Injury, EGF, and UTP have unique roles in associating adaptor molecules PLCγ1 and Grb2. A: The HCLEs were lysed, and *in vitro* GST-fusion protein assays were performed. Cells were stimulated with UTP and EGF (0.5 and 5 nmol/L). The GST-PLCγ–Src homology domains were used to bind the cell lysates. An SDS-PAGE Western blot analysis for binding of EGFR and Grb2 was performed. B: The HCLE cells were stimulated with a control media change (−), 25-μmol/L UTP, 25-μmol/L UTP followed by 5-nmol/L EGF, or 5-nmol/L EGF for 5 minutes. Lysates were immunoprecipitated by EGFR antibody and run on SDS-PAGE, and Western blot analysis was performed for p-PLCγ and total PLCγ. C: Cells were stimulated with media change, UTP, EGF, or both UTP and EGF. The EGFR was immunoprecipitated from the lysates, and Western blot analysis was performed. Blots are representative of three independent experiments.

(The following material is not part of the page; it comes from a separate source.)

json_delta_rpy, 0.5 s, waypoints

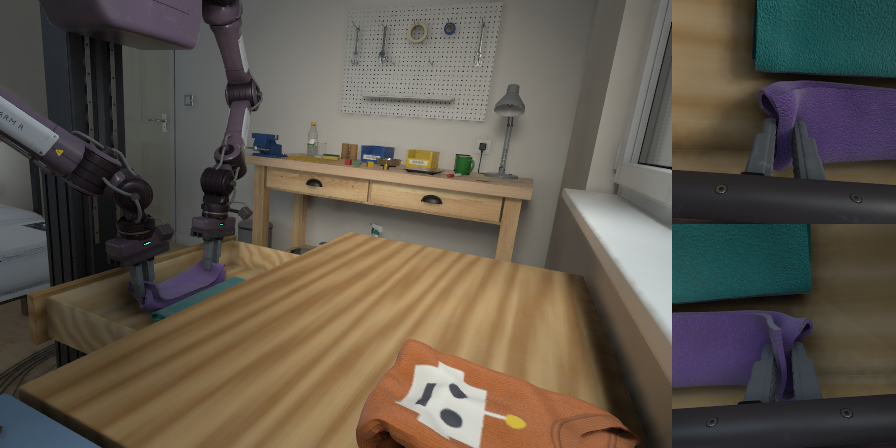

Effect of UTP on Cell Migration

Migration assays were performed to examine the role of EGFR in nucleotide-mediated cell migration. In the first set of experiments, HCLE cells were preincubated in the presence or absence of AG1478, an EGFR kinase inhibitor, and stimulated with UTP, EGF, or media change (control); wounds were made. Images along the wound margin were taken every 20 minutes. Optimization experiments established a wound size for which proliferation was not required to close the wound.⁵ The absence of proliferation during corneal epithelial wound migration has been well documented by several investigators.^3,16,38–40

Wound closure of 30% was detected in unstimulated cultures, whereas cells stimulated with either UTP or EGF attained an average 65% to 70% wound closure (Figure 7A). Cells pretreated with AG1478 demonstrated a significant reduction in the groups stimulated with EGF or UTP (P < 0.05). When HCLEs were stimulated by EGF, the rate of migration was greater than the rate for other conditions for the first 5 hours (Figure 7C). In contrast, cultures stimulated with UTP showed a constant migration rate over time (Figure 7C). When cultures were pretreated with the kinase inhibitor, the cells migrated at a slower rate over the entire distance whether stimulated with EGF or UTP. Analysis of movies revealed that epithelial cells back from the leading edge migrated into the wound region to fill the void. The HCLEs stimulated with EGF or UTP showed that cells at the leading edge possessed rapid movement toward the center of the wound and then continued to move in a swirling pattern (Figure 7, E–G). Cells preincubated with AG1478 retained the ability to be motile but lost the ability to detect which direction to travel to close the wound (data not shown).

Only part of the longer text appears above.